4.42. Client can choose opening hours of the customer support desk anywhere from 08:00 – 21:00.
Sales Consultancy Service
4.43. Service Provider shall provide consultancy with respect to the different products developed by Client which includes:
4.43.1. mapping of competition in relevant Target Markets;
4.43.2. business development for relevant Target Markets;
4.43.3. approaching prospective Business Customers including Fundraisers on Clients' behalf;
4.43.4. negotiating agreements with prospective Business Customers; and
4.43.5. acting as account manager for Business Customers.
General Support Service
4.44. Service Provider may also provide additional services to Client, which may include:
4.44.1. Support of Clients’ marketing department in the Target Market(s);
4.44.2. Translation of documents;
4.44.3. Business development support in the Target Markets;
4.44.4. Collecting of feedback from Users and supporting Client with respect to the implementation of such feedback; and
4.44.5. Additional ancillary tasks that due to their specific nature are requested by Client from time to time.
Fair Use Policy.
5.2. All Services are provided on a best-effort basis on a good faith relationship. It is expected that both Parties will act in a transparent, trusted and fair manner.
5.3. A Client violates the Fair Use Policy with regard to the Services if its used in a manner a described below:
5.3.1. violation of any clause in the Agreement or these Terms.
5.3.2. violation of any local law or costume, with a risk the reputation of Service Provider will be damaged.
5.3.3. Usage of Personal Data in violation with the GDPR;
5.3.4. Hacking, phishing, unauthorized intrusion into the system and/or network infrastructure of Service Provider, intermediaries, suppliers and/or third parties.
5.3.5. The deliberate misleading of Users, Service Provider, public institutions, banks and third parties;
5.3.6. In the event Client does not make use of the Customer Support Service and fails to establish its own suitable client support for appropriate handling of User complaints and disputes;
5.3.7. Committing fraud, financing of terrorism, money laundering, illegal activities, hosting fake User accounts or contribute to and/or allow fraudulent or unlawful activities;
5.3.8. Client is obliged to inform Service Provider of all Platform(s) the Services will be included. Client is not permitted to use the Services on any other platform without explicit registration with the Service Provider. Registered Platform(s) may not include any illegal, libelous, defamatory, obscene, pornographic or profane materials or expressions. Service Provider is allowed to terminate the Agreement upon discovery upon such Platforms.
5.4. To maintain a high-level service level in performance of the Services, it is the responsibility of the Client to inform Service Provider in writing of any changes in its business and/or (external) technical issues that may affect the provision of the Services.
6. Beta Services
6.1. From time to time, Service Provider may, at its sole discretion, invite Client on a trial basis to use pre-released or beta features that are in development and not yet available to the grand public ("Beta Services").
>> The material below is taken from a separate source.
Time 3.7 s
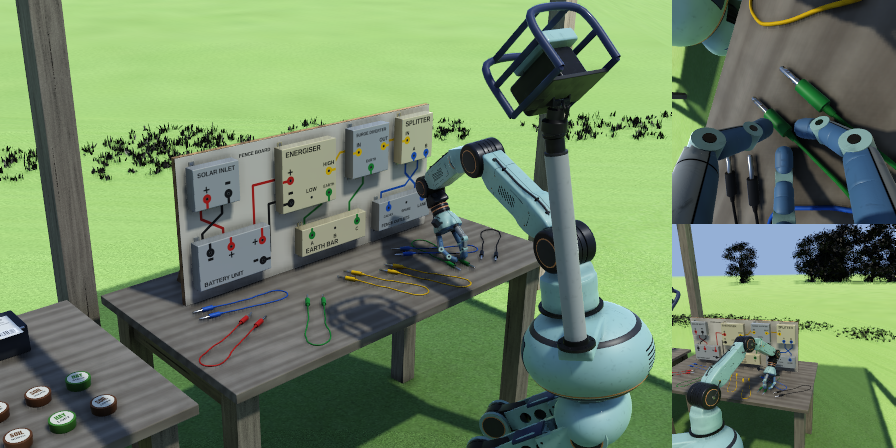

Beta Services are explicitly not part of the Services, and Beta Services may be subject to additional terms and conditions, which Service Provider will issue to the Client prior to the use of the Beta Services.
6.2. Beta Services and all associated conversations and materials relating thereto will be considered Confidential Information and subject to the confidentiality provisions in these Terms. Without limiting the generality of the foregoing, Client agrees that it will not make any public statements or otherwise disclose its participation in the Beta Services without Service Providers’ prior written consent. Service Provider makes no representations or warranties that the Beta Services will function. Service Provider may discontinue the Beta Services at any time in its sole discretion. Service Provider will have no liability for any harm or damage arising out of or in connection with a Beta Service. The Beta Services may not work in the same way as a final version. Service Provider may change or not release a final or commercial version of a Beta Service in its sole discretion.
7. Pricing. Terms of Payment.
7.1. Service Provider provides the Services for the prices as included in the Agreement.
7.2. All fees are excluding VAT. Client is solely responsible for determining what taxes or fees, if any, are applicable in connection with the Services provided. Client is responsible for determining, collecting, reporting and remitting taxes to the appropriate tax authorities. If Service Provider is required to withhold taxes, Service Provider will inform Client regarding the relevant taxes or fees upfront, state this in the invoice and remit them to the appropriate tax authority.
7.3. Service Provider is allowed to adjust the prices annually and will inform the Client about this at least one (1) month in advance.
7.4. Service Provider will issue an invoice for:
7.4.1. the one-time Onboarding fee, will be sent after signing the Agreement and is due within ten (10) Business Days after the Effective Date or within ten (10) Business Days after the date of the invoice in the event the Effective Date is later;
7.4.2.The monthly License Fee and Volume-based fee will be sent on a monthly basis in arrears and is due within ten (10) Business Days after the date of the invoice.
7.5. Invoices will be sent electronically to the Main Email Address, unless expressly agreed otherwise.
7.6. All payments made by Client will first be applied against the oldest of any outstanding invoices from Service Provider, irrespective of any other indication by Client. Client may not postpone payment or withhold payment of any amount due to Service Provider because of any set-off, counterclaim, abatement, or other reason.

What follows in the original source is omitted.